Gorbachev was raised in the Stavropol region of southern Russia, a farming area, and Carter was once a Georgia peanut farmer.
The two men discussed a wide range of issues, including disarmament and reform within the Soviet Union, but there was no immediate report on the substance of the talks by the Soviet media.
The visit was the first to the Soviet Union by Carter, who arrived late Tuesday with his wife, Rosalynn, from Beijing after a weeklong tour of China. Carter made the visit as a private citizen.

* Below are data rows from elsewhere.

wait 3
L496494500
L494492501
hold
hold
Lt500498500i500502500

American and Soviet photographers allowed to photograph the first few minutes of the session said Anatoly F. Dobrynin, former ambassador to the United States, also participated in the talks. He was greetly warmly by Carter.
Boycott of Olympics
It was during Carter’s 1976-80 term in office that the Soviets invaded Afghanistan and the United States boycotted the 1980 Moscow Olympics in protest.
During his presidency, the Soviet media launched vicious attacks on Carter and gloated over his stunning loss to Ronald Reagan in the 1980 election.
Also during his presidency, Carter met with then Soviet leader Leonid I. Brezhnev in Vienna and hammered out the SALT II arms reduction treaty, but the Senate failed to ratify it after the 1979 invasion of Afghanistan.
The limit the treaty set on air-launched, nuclear-tipped cruise missiles was overstepped by President Reagan last December when the 131st long-range U.S. bomber was equipped with the deadly low-flying drone missile.
With the emergence of Reagan’s tough policy toward the Soviet Union, the official Soviet media came to regard Carter in a more favorable light since he left office and began criticizing U.S. defense policy and plans for the “Star Wars” space-based defense system.